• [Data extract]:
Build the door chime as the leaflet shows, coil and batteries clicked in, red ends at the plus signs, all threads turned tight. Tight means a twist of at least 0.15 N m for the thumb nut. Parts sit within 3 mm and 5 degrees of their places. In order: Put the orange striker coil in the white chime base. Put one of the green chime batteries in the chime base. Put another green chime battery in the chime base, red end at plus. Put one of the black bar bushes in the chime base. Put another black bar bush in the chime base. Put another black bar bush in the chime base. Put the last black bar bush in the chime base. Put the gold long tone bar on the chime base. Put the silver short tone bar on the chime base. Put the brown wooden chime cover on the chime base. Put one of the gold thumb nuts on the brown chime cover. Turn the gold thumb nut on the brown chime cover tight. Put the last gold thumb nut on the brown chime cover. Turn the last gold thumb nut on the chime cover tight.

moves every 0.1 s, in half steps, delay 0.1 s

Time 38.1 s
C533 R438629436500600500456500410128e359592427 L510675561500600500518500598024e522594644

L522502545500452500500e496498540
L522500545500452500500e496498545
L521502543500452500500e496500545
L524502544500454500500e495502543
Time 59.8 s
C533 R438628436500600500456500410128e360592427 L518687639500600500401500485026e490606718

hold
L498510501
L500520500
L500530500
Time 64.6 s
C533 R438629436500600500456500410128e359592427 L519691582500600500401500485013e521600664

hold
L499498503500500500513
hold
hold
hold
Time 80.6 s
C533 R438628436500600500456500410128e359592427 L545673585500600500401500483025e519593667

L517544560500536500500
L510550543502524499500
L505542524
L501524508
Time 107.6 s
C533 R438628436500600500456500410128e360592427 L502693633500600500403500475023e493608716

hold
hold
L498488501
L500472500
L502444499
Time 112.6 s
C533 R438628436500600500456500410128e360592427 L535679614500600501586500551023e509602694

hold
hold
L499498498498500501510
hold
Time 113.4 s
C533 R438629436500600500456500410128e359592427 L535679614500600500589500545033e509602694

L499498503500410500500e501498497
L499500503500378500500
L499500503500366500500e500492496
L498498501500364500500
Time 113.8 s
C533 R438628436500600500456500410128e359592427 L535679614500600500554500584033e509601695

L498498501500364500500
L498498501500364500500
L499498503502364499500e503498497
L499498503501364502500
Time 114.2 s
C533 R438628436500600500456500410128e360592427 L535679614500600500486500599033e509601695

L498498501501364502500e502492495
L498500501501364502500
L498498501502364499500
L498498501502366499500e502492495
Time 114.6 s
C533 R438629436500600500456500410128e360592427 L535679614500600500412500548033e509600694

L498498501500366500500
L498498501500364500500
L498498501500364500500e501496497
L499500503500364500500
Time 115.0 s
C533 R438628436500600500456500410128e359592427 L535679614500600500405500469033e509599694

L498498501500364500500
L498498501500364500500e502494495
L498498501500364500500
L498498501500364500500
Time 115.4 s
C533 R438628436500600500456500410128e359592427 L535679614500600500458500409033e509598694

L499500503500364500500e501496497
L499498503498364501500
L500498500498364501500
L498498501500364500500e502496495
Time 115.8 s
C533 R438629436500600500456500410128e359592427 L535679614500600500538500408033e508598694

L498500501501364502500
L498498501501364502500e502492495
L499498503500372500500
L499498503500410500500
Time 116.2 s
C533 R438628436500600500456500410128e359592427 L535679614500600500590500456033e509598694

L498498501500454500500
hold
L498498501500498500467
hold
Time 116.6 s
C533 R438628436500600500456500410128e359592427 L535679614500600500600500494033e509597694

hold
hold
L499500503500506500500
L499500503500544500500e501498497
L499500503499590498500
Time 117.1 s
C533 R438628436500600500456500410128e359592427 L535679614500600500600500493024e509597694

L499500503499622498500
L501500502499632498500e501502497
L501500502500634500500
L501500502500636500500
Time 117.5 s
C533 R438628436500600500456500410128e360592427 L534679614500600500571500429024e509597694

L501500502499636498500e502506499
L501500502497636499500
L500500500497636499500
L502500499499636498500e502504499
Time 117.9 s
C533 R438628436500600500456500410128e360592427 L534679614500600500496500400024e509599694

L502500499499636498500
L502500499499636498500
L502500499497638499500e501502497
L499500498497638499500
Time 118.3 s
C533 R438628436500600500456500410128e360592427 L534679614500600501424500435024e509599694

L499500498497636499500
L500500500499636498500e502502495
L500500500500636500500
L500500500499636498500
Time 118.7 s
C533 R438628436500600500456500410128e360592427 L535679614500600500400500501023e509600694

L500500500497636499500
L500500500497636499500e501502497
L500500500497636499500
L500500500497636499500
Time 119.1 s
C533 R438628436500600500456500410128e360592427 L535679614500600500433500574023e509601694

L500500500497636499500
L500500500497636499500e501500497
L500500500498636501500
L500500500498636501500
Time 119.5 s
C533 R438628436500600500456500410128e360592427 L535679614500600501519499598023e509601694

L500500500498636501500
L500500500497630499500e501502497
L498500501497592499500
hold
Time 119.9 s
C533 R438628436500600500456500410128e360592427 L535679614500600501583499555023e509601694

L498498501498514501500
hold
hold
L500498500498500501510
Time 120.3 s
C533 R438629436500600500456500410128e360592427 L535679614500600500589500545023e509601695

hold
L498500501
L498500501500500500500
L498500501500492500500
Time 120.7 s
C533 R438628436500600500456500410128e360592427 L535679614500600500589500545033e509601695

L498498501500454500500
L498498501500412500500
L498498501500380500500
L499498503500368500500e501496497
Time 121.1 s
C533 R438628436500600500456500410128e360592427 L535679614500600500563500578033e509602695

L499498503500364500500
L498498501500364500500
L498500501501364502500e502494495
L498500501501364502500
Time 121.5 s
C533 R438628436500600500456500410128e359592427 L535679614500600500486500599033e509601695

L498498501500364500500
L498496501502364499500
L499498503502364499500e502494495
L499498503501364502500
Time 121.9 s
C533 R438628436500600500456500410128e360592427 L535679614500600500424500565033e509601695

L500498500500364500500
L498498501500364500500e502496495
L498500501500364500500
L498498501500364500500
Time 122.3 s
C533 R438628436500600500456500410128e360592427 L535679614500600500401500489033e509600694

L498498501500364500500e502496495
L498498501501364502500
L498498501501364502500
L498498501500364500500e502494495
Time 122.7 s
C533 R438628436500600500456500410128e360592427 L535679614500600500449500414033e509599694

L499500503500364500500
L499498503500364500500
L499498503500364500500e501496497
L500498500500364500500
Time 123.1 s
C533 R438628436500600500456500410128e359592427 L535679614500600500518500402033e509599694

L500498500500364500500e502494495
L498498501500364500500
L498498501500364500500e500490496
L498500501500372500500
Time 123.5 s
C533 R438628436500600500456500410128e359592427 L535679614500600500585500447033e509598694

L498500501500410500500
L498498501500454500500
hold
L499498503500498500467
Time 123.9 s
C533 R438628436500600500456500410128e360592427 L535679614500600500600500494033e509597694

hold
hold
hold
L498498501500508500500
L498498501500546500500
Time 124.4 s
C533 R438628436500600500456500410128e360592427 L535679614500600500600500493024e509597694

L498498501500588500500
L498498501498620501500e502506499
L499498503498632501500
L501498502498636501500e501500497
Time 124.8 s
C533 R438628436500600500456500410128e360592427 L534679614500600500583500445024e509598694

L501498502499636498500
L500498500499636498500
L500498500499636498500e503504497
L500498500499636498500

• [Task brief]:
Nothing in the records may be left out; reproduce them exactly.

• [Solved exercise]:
Build the door chime as the leaflet shows, coil and batteries clicked in, red ends at the plus signs, all threads turned tight. Tight means a twist of at least 0.15 N m for the thumb nut. Parts sit within 3 mm and 5 degrees of their places. In order: Put the orange striker coil in the white chime base. Put one of the green chime batteries in the chime base. Put another green chime battery in the chime base, red end at plus. Put one of the black bar bushes in the chime base. Put another black bar bush in the chime base. Put another black bar bush in the chime base. Put the last black bar bush in the chime base. Put the gold long tone bar on the chime base. Put the silver short tone bar on the chime base. Put the brown wooden chime cover on the chime base. Put one of the gold thumb nuts on the brown chime cover. Turn the gold thumb nut on the brown chime cover tight. Put the last gold thumb nut on the brown chime cover. Turn the last gold thumb nut on the chime cover tight.

moves every 0.1 s, in half steps, delay 0.1 s

Time 38.1 s
C533 R438629436500600500456500410128e359592427 L510675561500600500518500598024e522594644

L522502545500452500500e496498540
L522500545500452500500e496498545
L521502543500452500500e496500545
L524502544500454500500e495502543
Time 59.8 s
C533 R438628436500600500456500410128e360592427 L518687639500600500401500485026e490606718

hold
L498510501
L500520500
L500530500
Time 64.6 s
C533 R438629436500600500456500410128e359592427 L519691582500600500401500485013e521600664

hold
L499498503500500500513
hold
hold
hold
Time 80.6 s
C533 R438628436500600500456500410128e359592427 L545673585500600500401500483025e519593667

L517544560500536500500
L510550543502524499500
L505542524
L501524508
Time 107.6 s
C533 R438628436500600500456500410128e360592427 L502693633500600500403500475023e493608716

hold
hold
L498488501
L500472500
L502444499
Time 112.6 s
C533 R438628436500600500456500410128e360592427 L535679614500600501586500551023e509602694

hold
hold
L499498498498500501510
hold
Time 113.4 s
C533 R438629436500600500456500410128e359592427 L535679614500600500589500545033e509602694

L499498503500410500500e501498497
L499500503500378500500
L499500503500366500500e500492496
L498498501500364500500
Time 113.8 s
C533 R438628436500600500456500410128e359592427 L535679614500600500554500584033e509601695

L498498501500364500500
L498498501500364500500
L499498503502364499500e503498497
L499498503501364502500
Time 114.2 s
C533 R438628436500600500456500410128e360592427 L535679614500600500486500599033e509601695

L498498501501364502500e502492495
L498500501501364502500
L498498501502364499500
L498498501502366499500e502492495
Time 114.6 s
C533 R438629436500600500456500410128e360592427 L535679614500600500412500548033e509600694

L498498501500366500500
L498498501500364500500
L498498501500364500500e501496497
L499500503500364500500
Time 115.0 s
C533 R438628436500600500456500410128e359592427 L535679614500600500405500469033e509599694

L498498501500364500500
L498498501500364500500e502494495
L498498501500364500500
L498498501500364500500
Time 115.4 s
C533 R438628436500600500456500410128e359592427 L535679614500600500458500409033e509598694

L499500503500364500500e501496497
L499498503498364501500
L500498500498364501500
L498498501500364500500e502496495
Time 115.8 s
C533 R438629436500600500456500410128e359592427 L535679614500600500538500408033e508598694

L498500501501364502500
L498498501501364502500e502492495
L499498503500372500500
L499498503500410500500
Time 116.2 s
C533 R438628436500600500456500410128e359592427 L535679614500600500590500456033e509598694

L498498501500454500500
hold
L498498501500498500467
hold
Time 116.6 s
C533 R438628436500600500456500410128e359592427 L535679614500600500600500494033e509597694

hold
hold
L499500503500506500500
L499500503500544500500e501498497
L499500503499590498500
Time 117.1 s
C533 R438628436500600500456500410128e359592427 L535679614500600500600500493024e509597694

L499500503499622498500
L501500502499632498500e501502497
L501500502500634500500
L501500502500636500500
Time 117.5 s
C533 R438628436500600500456500410128e360592427 L534679614500600500571500429024e509597694

L501500502499636498500e502506499
L501500502497636499500
L500500500497636499500
L502500499499636498500e502504499
Time 117.9 s
C533 R438628436500600500456500410128e360592427 L534679614500600500496500400024e509599694

L502500499499636498500
L502500499499636498500
L502500499497638499500e501502497
L499500498497638499500
Time 118.3 s
C533 R438628436500600500456500410128e360592427 L534679614500600501424500435024e509599694

L499500498497636499500
L500500500499636498500e502502495
L500500500500636500500
L500500500499636498500
Time 118.7 s
C533 R438628436500600500456500410128e360592427 L535679614500600500400500501023e509600694

L500500500497636499500
L500500500497636499500e501502497
L500500500497636499500
L500500500497636499500
Time 119.1 s
C533 R438628436500600500456500410128e360592427 L535679614500600500433500574023e509601694

L500500500497636499500
L500500500497636499500e501500497
L500500500498636501500
L500500500498636501500
Time 119.5 s
C533 R438628436500600500456500410128e360592427 L535679614500600501519499598023e509601694

L500500500498636501500
L500500500497630499500e501502497
L498500501497592499500
hold
Time 119.9 s
C533 R438628436500600500456500410128e360592427 L535679614500600501583499555023e509601694

L498498501498514501500
hold
hold
L500498500498500501510
Time 120.3 s
C533 R438629436500600500456500410128e360592427 L535679614500600500589500545023e509601695

hold
L498500501
L498500501500500500500
L498500501500492500500
Time 120.7 s
C533 R438628436500600500456500410128e360592427 L535679614500600500589500545033e509601695

L498498501500454500500
L498498501500412500500
L498498501500380500500
L499498503500368500500e501496497
Time 121.1 s
C533 R438628436500600500456500410128e360592427 L535679614500600500563500578033e509602695

L499498503500364500500
L498498501500364500500
L498500501501364502500e502494495
L498500501501364502500
Time 121.5 s
C533 R438628436500600500456500410128e359592427 L535679614500600500486500599033e509601695

L498498501500364500500
L498496501502364499500
L499498503502364499500e502494495
L499498503501364502500
Time 121.9 s
C533 R438628436500600500456500410128e360592427 L535679614500600500424500565033e509601695

L500498500500364500500
L498498501500364500500e502496495
L498500501500364500500
L498498501500364500500
Time 122.3 s
C533 R438628436500600500456500410128e360592427 L535679614500600500401500489033e509600694

L498498501500364500500e502496495
L498498501501364502500
L498498501501364502500
L498498501500364500500e502494495
Time 122.7 s
C533 R438628436500600500456500410128e360592427 L535679614500600500449500414033e509599694

L499500503500364500500
L499498503500364500500
L499498503500364500500e501496497
L500498500500364500500
Time 123.1 s
C533 R438628436500600500456500410128e359592427 L535679614500600500518500402033e509599694

L500498500500364500500e502494495
L498498501500364500500
L498498501500364500500e500490496
L498500501500372500500
Time 123.5 s
C533 R438628436500600500456500410128e359592427 L535679614500600500585500447033e509598694

L498500501500410500500
L498498501500454500500
hold
L499498503500498500467
Time 123.9 s
C533 R438628436500600500456500410128e360592427 L535679614500600500600500494033e509597694

hold
hold
hold
L498498501500508500500
L498498501500546500500
Time 124.4 s
C533 R438628436500600500456500410128e360592427 L535679614500600500600500493024e509597694

L498498501500588500500
L498498501498620501500e502506499
L499498503498632501500
L501498502498636501500e501500497
Time 124.8 s
C533 R438628436500600500456500410128e360592427 L534679614500600500583500445024e509598694

L501498502499636498500
L500498500499636498500
L500498500499636498500e503504497
L500498500499636498500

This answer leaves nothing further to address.